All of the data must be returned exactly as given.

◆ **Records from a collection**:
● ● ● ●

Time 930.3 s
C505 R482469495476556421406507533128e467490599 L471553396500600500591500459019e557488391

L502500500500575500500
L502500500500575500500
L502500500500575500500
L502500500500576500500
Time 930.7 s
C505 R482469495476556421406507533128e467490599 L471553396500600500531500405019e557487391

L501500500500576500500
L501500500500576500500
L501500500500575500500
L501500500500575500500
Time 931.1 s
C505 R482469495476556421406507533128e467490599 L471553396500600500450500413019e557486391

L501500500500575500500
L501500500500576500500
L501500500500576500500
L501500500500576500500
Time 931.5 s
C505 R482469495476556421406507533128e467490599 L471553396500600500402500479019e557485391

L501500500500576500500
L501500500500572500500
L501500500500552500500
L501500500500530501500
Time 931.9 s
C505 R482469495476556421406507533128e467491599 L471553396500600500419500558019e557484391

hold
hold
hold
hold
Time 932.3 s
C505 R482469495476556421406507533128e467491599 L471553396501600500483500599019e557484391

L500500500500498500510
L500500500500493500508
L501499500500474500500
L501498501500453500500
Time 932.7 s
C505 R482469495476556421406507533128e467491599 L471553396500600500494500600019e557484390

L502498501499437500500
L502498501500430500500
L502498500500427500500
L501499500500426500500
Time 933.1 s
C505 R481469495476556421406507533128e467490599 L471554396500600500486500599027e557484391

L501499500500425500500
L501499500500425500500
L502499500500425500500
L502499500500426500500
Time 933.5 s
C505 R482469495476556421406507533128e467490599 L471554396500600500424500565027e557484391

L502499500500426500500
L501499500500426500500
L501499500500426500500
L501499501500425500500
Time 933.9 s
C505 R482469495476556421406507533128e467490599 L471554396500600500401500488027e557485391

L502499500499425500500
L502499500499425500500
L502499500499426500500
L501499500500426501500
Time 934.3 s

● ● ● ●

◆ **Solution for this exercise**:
Time 930.3 s
C505 R482469495476556421406507533128e467490599 L471553396500600500591500459019e557488391

L502500500500575500500
L502500500500575500500
L502500500500575500500
L502500500500576500500
Time 930.7 s
C505 R482469495476556421406507533128e467490599 L471553396500600500531500405019e557487391

L501500500500576500500
L501500500500576500500
L501500500500575500500
L501500500500575500500
Time 931.1 s
C505 R482469495476556421406507533128e467490599 L471553396500600500450500413019e557486391

L501500500500575500500
L501500500500576500500
L501500500500576500500
L501500500500576500500
Time 931.5 s
C505 R482469495476556421406507533128e467490599 L471553396500600500402500479019e557485391

L501500500500576500500
L501500500500572500500
L501500500500552500500
L501500500500530501500
Time 931.9 s
C505 R482469495476556421406507533128e467491599 L471553396500600500419500558019e557484391

hold
hold
hold
hold
Time 932.3 s
C505 R482469495476556421406507533128e467491599 L471553396501600500483500599019e557484391

L500500500500498500510
L500500500500493500508
L501499500500474500500
L501498501500453500500
Time 932.7 s
C505 R482469495476556421406507533128e467491599 L471553396500600500494500600019e557484390

L502498501499437500500
L502498501500430500500
L502498500500427500500
L501499500500426500500
Time 933.1 s
C505 R481469495476556421406507533128e467490599 L471554396500600500486500599027e557484391

L501499500500425500500
L501499500500425500500
L502499500500425500500
L502499500500426500500
Time 933.5 s
C505 R482469495476556421406507533128e467490599 L471554396500600500424500565027e557484391

L502499500500426500500
L501499500500426500500
L501499500500426500500
L501499501500425500500
Time 933.9 s
C505 R482469495476556421406507533128e467490599 L471554396500600500401500488027e557485391

L502499500499425500500
L502499500499425500500
L502499500499426500500
L501499500500426501500
Time 934.3 s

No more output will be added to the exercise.